稍早之前,从各方面得到了让人难以接受的消息,想要和奥托对峙的幽兰黛尔来到了教堂门口。
她知道,自己这么做风险很大,甚至可能一去不返,但有些事情对于幽兰黛尔来说是不能妥协的,有些事情是必须要搞明白的。
在来到教堂之前,幽兰黛尔将「须弥芥子」以及圣剑的权柄交给了丽塔,以防自己一去不返。
门的背后,奥托·阿波卡利斯就在那里,一旦推开这扇门,自己将要面临的命运就完全不可预测了。
明知门后危险重重,幽兰黛尔还是毅然决然的推开大门,她需要答案,必要时也会阻止奥托的疯狂。
在推开大门的一瞬间,奥托那金色的头就映入眼帘,他似乎早就知道幽兰黛尔会来,于是早早的等待。

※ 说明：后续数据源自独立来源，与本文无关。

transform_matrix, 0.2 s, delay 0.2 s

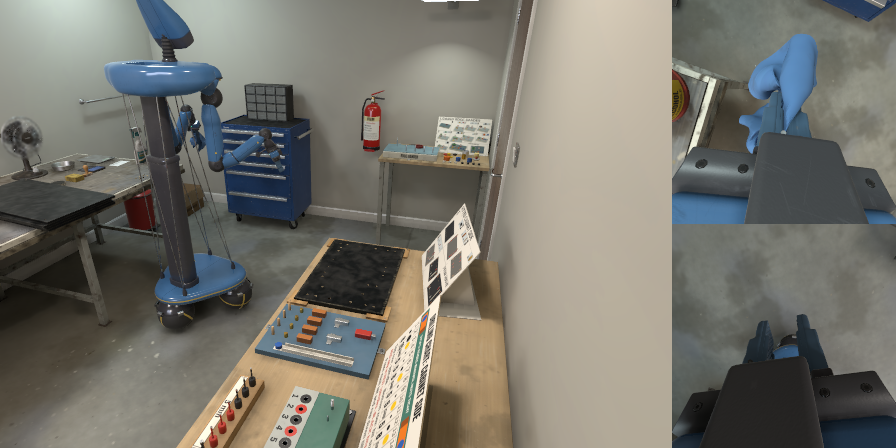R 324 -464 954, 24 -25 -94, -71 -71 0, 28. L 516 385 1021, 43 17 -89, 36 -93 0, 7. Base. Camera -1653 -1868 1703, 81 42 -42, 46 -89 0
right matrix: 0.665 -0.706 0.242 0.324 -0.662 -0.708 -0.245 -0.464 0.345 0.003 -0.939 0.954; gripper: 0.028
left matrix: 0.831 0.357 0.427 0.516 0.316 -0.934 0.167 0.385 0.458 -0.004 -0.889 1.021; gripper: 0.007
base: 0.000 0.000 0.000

“「欢迎,我亲爱的忘年交,天命屈一指的s级女武神。」——如果时间早一个小时,我一定会像那样来和你打招呼吧,幽兰黛尔。”
看着那种熟悉的、依旧看不出任何情绪起伏的脸,幽兰黛尔没有浪费时间,直切主题。
“…。有人告诉我,你可能会在接下来的计划中,「摧毁现在,然后重新选择过去」。那究竟是什么意思?”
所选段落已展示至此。